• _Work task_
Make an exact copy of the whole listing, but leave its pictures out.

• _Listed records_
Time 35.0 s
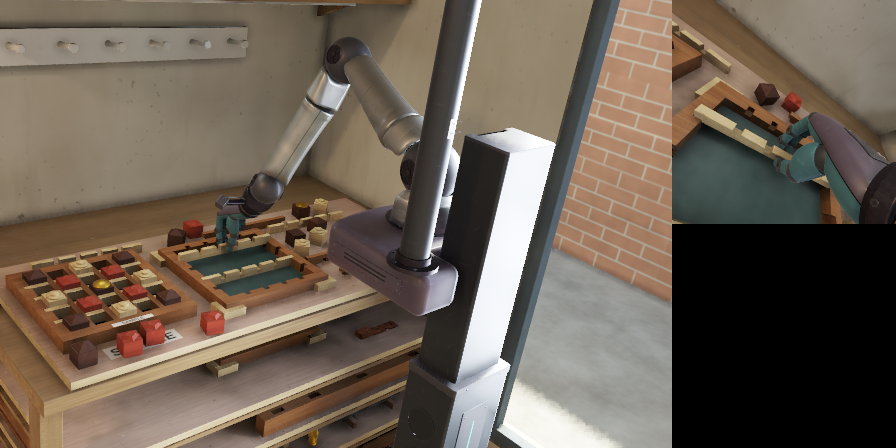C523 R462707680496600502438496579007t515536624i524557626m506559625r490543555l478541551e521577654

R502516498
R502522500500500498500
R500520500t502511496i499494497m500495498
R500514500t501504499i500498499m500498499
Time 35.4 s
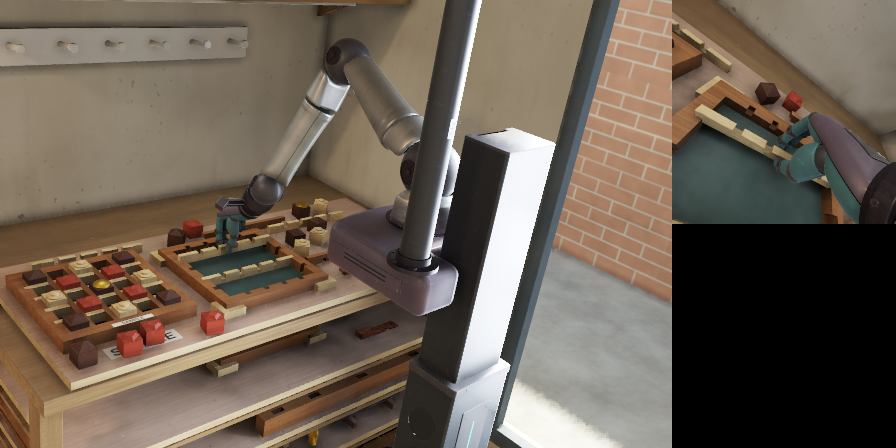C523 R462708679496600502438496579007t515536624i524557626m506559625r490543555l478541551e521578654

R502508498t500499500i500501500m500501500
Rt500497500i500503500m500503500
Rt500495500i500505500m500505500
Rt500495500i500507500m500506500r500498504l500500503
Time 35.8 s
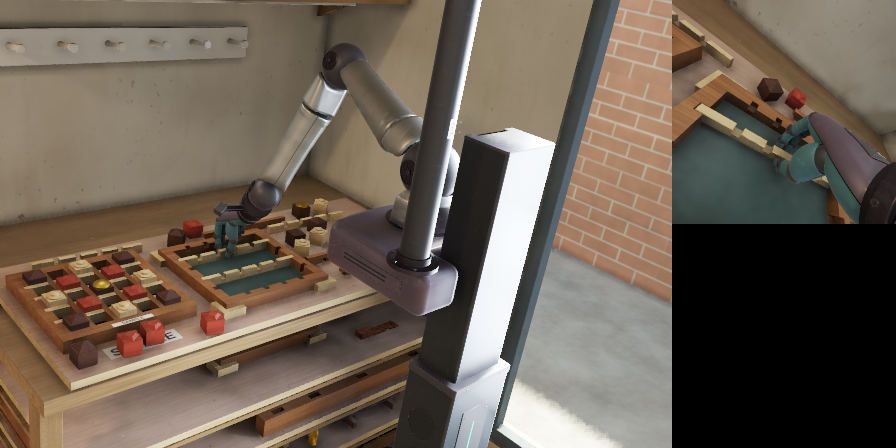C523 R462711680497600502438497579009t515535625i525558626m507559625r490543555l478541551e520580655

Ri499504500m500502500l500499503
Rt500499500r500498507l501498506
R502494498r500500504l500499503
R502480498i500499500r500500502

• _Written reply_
Time 35.0 s
C523 R462707680496600502438496579007t515536624i524557626m506559625r490543555l478541551e521577654

R502516498
R502522500500500498500
R500520500t502511496i499494497m500495498
R500514500t501504499i500498499m500498499
Time 35.4 s
C523 R462708679496600502438496579007t515536624i524557626m506559625r490543555l478541551e521578654

R502508498t500499500i500501500m500501500
Rt500497500i500503500m500503500
Rt500495500i500505500m500505500
Rt500495500i500507500m500506500r500498504l500500503
Time 35.8 s
C523 R462711680497600502438497579009t515535625i525558626m507559625r490543555l478541551e520580655

Ri499504500m500502500l500499503
Rt500499500r500498507l501498506
R502494498r500500504l500499503
R502480498i500499500r500500502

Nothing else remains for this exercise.